In an exclusive interview with The National, Dr Al Hasan Taher said UN special envoy to Yemen Martin Griffiths was prolonging a series of peace talks between the internationally-recognised government and the Iran-backed Houthis.
“Martin Griffiths has been shuttling between many countries and then going back to [rebel-held] Sanaa with no breakthrough and helping the Houthis maintain their control over Hodeidah and its port," he said.
“Why has he not come to visit the thousands of civilians dying because of the Houthis’ siege on Hodeidah?”
Dr Taher reiterated that the rebels are using the city's port to smuggle in weapons provided by Tehran as well as foreign advisers to help them in their military operations.
“They have used the port to transport Iranian and Lebanese advisers to Hodeidah and Sanaa and they have brought over dozens more to help them assemble missiles and manufacture drones,” he said, adding that many of the experts were evacuated when the pro-government forces — backed by an Arab coalition — launched an offensive on Hodeidah on June 13.
The assault, however, was temporarily paused late last month to aid UN peace efforts for a political solution.
Dr Taher said the experts were training the Houthis on how to launch missiles and drones and how to plant mines.
“Land and sea mines from Iran were smuggled in the millions into the country, and we have seen the Houthis target cargo ships in the Red Sea many times,” he said.
“The Houthis will never agree to hand over control of the city and its port to the government, which is why military pressure is the only solution to force them to surrender — which they will sooner or later.”
Dr Taher said that the temporary pause was necessary to try and give the UN a chance to find a peaceful resolution.

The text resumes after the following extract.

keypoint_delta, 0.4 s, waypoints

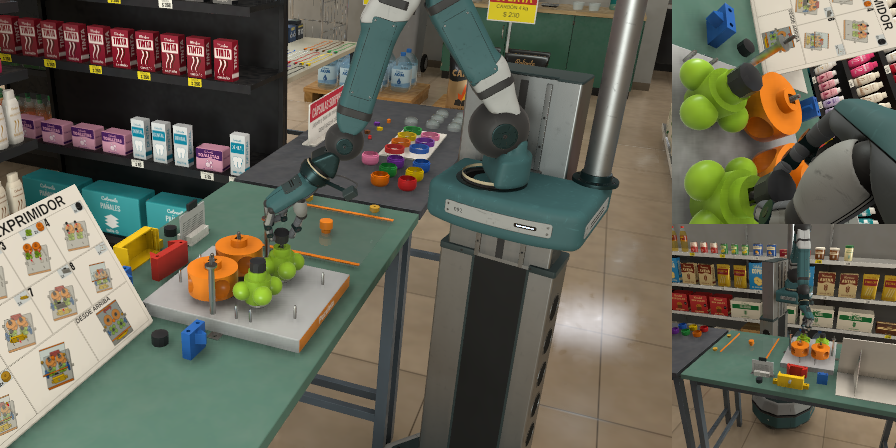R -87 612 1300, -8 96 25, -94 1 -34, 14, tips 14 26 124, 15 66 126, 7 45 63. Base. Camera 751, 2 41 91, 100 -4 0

Pro-government forces insist that the Houthis withdraw completely and unconditionally from Hodeidah, while the rebels have so far only agreed to shared control with the UN.
“The Yemeni president, Abdrabu Mansur Hadi, and our brothers in the Arab coalition are keen to solve all issues in the country peacefully,” he said.
“However, if the rebels continue with their aggressive behaviour and refuse to withdraw, then this temporary pause was their only chance. We are ready for all options.”
Dr Taher said the Houthi militia continues to commit human rights violations and has increased its “war crimes practices” after feeling the pressure by the coalition, which includes Saudi Arabia and the UAE that intervened in March 2015 at the request of the legitimate government to restore its power.
"The Houthis changed Hodeidah from a vibrant city to a ghost town haunted by gunmen and their sectarian slogans," he told The National.
“Public establishments, markets, shops are almost all closed.”
The governor said that the Houthis continue to conscript children and offer civilians two options: either fight or go to prison.
"They exploit the people's need for food and aid to force them to join their ranks,” he said. “This is not acceptable.”